On December 9, 2022, Karim Zidan wrote an article for The Guardian where he opined that the UFC only has itself to blame for the betting controversy. In stark contrast to other major sports entities, the UFC does not prohibit insiders – such as coaches, managers, handlers and medical professionals – from betting on its fights. The AGCO also blamed the UFC for being the reason they had to ban gambling on any UFC fight, citing the same lack of policies. Prior to an amendment to its code of conduct on October 17, 2022, less than one month before the Minner and Nuerdanbieke fight, the UFC did not have any restrictions on fighters and their teams from betting on fights whatsoever, including their own. Zidan also wrote that the UFC's "mistreatment of its fighters" helped create the conditions for the betting scandal, as its underpaid and under-insured fighters must seek alternative sources of income.
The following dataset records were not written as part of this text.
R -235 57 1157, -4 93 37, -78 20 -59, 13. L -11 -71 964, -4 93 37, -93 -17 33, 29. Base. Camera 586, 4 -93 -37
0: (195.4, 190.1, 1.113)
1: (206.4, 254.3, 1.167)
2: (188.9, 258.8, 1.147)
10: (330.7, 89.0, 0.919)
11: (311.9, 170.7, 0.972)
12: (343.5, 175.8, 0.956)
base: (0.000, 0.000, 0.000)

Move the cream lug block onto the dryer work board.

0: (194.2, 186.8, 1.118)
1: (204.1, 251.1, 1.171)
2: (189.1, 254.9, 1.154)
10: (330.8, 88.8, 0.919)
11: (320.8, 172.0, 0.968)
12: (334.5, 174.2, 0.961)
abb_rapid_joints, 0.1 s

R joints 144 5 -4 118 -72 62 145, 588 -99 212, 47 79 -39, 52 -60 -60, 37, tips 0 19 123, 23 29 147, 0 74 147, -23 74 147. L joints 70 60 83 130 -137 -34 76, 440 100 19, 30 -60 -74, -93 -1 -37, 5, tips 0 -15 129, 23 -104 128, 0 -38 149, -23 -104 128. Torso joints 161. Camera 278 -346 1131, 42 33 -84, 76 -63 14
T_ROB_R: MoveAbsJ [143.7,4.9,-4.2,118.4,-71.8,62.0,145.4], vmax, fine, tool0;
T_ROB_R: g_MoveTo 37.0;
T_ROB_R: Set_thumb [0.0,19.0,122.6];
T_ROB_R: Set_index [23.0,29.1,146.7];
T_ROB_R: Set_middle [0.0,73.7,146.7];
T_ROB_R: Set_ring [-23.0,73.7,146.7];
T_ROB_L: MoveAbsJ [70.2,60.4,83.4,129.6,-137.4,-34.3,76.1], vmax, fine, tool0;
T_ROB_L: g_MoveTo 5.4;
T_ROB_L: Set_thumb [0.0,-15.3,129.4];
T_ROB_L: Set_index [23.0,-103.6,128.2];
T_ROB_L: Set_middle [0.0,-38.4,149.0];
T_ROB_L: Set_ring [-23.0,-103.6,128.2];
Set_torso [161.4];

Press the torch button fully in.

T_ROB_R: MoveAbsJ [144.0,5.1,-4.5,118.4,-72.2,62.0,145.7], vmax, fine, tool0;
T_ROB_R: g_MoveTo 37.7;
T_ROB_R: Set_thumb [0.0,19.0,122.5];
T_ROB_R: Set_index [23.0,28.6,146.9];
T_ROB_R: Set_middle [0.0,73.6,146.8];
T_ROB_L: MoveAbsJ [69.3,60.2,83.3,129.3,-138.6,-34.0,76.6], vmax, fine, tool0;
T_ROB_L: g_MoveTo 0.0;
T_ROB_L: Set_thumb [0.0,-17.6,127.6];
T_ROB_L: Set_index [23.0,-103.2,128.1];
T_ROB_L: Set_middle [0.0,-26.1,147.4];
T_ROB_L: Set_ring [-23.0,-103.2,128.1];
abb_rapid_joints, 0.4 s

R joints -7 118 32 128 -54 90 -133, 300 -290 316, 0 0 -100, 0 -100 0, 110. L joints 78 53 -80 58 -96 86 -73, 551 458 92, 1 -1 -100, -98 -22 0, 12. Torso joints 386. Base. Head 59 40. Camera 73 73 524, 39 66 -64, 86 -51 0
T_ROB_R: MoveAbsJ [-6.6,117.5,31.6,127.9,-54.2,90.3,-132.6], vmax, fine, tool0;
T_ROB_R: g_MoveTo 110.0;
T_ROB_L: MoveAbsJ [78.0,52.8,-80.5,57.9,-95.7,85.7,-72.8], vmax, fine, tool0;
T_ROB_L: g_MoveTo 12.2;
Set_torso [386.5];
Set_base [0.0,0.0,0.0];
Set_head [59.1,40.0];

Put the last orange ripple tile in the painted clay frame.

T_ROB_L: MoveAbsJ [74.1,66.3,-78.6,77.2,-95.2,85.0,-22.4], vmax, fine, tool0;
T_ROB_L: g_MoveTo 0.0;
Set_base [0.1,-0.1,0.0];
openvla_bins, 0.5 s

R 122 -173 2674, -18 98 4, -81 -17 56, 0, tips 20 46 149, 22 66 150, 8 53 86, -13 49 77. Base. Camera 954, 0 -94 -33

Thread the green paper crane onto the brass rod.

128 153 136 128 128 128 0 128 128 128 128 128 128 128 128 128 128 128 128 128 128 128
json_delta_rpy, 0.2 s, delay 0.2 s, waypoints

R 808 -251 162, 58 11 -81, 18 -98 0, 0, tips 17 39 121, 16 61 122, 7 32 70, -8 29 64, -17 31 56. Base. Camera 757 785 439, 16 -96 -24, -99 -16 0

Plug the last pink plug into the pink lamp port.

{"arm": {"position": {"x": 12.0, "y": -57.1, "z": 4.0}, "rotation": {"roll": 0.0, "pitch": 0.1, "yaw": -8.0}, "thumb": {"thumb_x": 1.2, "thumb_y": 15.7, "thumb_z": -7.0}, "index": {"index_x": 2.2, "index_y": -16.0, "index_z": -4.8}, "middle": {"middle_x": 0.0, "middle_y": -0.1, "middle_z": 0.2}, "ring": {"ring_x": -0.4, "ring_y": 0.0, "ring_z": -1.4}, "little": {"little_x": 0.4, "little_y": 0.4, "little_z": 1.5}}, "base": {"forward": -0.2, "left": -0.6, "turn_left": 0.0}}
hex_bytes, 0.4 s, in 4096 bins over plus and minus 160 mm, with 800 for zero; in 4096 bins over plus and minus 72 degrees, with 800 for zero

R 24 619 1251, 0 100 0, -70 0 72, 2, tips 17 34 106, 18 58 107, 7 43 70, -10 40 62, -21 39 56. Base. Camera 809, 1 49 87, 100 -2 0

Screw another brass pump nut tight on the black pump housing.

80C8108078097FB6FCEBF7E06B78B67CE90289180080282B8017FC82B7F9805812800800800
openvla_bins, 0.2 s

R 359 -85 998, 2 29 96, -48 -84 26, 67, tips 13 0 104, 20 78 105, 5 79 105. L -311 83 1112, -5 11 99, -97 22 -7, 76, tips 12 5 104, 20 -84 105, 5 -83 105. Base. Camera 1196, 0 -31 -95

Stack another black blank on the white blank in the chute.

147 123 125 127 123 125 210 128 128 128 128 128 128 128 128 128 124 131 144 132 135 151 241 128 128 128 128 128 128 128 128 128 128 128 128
On January 19, 2023, the UFC amended their code of conduct policy to prohibit "an athlete's coaches, managers, handlers, athletic trainers, and other individuals affiliated with the athletes or UFC" from gambling on any UFC match. The AGCO reinstated betting on UFC fights that same day as a result of the change.

==2025==
===Alleged match-fixing controversy===

During the UFC Fight Night: Garcia vs. Onama on November 1, 2025, held at UFC Apex in Enterprise, Nevada, betting lines for featherweight fighter Isaac Dulgarian shifted dramatically just before, and during, his bout against Yadier del Valle. Dulgarian, whom was initially listed as a heavy favorite, saw his odds drop significantly during the fight and some sportsbooks removed the prop bets surrounding the fight like betting on a first-round finish. The irregular betting lines raised suspicion across the MMA community the following day. On November 4 the UFC issued a statement regarding the irregular betting patterns: "Like many professional sports organizations, UFC works with an independent betting integrity service to monitor wagering activity on our events... Our betting integrity partner, IC360, monitors wagering on every UFC event and is conducting a thorough review of the facts surrounding the Dulgarian vs. del Valle bout on Saturday, November 1." Adding, "We take these allegations very seriously, and along with the health and safety of our fighters, nothing is more important than the integrity of our sport." Dulgarian was released from the UFC the day after the event, while the Nevada State Athletic Commission (NSAC) withheld his entire fight purse.

Speaking to TMZ, UFC President Dana White later stated that he was alerted by sports betting watchdog Integrity Compliance 360 (IC360) of abnormal betting interest between Yadier del Valle and Isaac Dulgarian. Following the fight, White immediately contacted the Federal Bureau of Investigation (FBI). An FBI investigation is still ongoing.